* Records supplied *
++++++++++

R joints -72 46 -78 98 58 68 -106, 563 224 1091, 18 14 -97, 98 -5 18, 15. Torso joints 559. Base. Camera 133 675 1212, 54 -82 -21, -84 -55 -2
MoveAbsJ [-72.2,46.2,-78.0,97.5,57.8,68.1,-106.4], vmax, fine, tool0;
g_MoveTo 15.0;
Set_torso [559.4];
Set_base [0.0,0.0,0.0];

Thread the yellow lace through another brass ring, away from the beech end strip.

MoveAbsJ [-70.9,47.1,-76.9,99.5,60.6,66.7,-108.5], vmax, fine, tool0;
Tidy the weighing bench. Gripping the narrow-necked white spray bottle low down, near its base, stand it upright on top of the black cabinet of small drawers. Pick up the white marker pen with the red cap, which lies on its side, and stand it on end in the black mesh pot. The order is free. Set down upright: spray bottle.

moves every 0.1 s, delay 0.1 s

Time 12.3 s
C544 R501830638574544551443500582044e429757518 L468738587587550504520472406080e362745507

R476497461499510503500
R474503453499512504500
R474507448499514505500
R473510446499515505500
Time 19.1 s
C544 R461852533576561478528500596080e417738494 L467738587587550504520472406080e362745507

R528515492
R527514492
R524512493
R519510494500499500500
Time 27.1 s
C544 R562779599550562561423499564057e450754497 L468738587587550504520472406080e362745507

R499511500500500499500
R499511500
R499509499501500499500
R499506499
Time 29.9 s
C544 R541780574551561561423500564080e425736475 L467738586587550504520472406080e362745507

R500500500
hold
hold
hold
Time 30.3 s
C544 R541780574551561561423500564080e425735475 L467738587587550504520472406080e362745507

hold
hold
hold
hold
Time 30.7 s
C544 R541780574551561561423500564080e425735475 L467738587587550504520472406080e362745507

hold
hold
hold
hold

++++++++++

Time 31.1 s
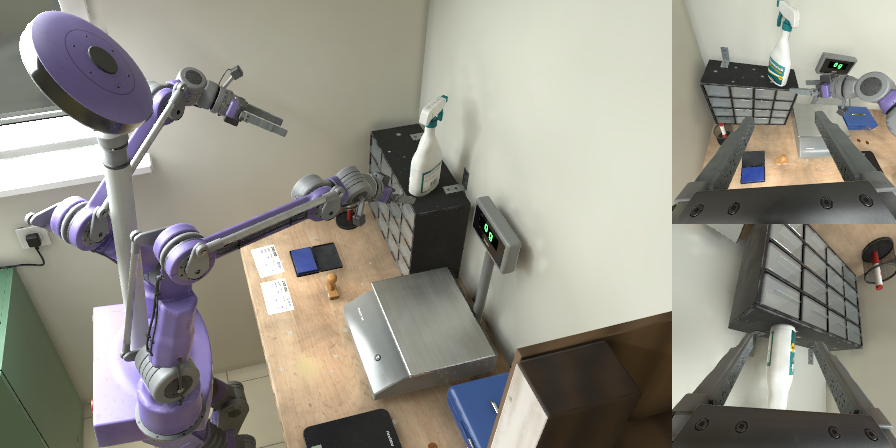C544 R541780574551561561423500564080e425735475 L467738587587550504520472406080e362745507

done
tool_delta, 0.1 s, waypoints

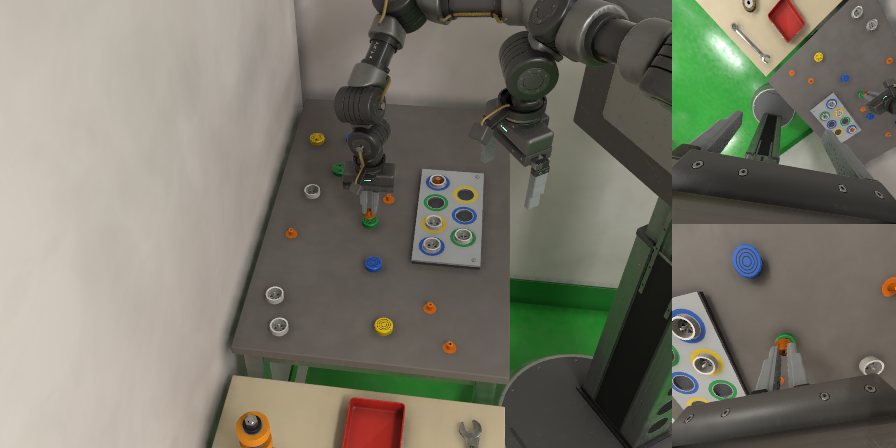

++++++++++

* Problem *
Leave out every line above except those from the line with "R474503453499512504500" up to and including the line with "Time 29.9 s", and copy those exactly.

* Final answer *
R474503453499512504500
R474507448499514505500
R473510446499515505500
Time 19.1 s
C544 R461852533576561478528500596080e417738494 L467738587587550504520472406080e362745507

R528515492
R527514492
R524512493
R519510494500499500500
Time 27.1 s
C544 R562779599550562561423499564057e450754497 L468738587587550504520472406080e362745507

R499511500500500499500
R499511500
R499509499501500499500
R499506499
Time 29.9 s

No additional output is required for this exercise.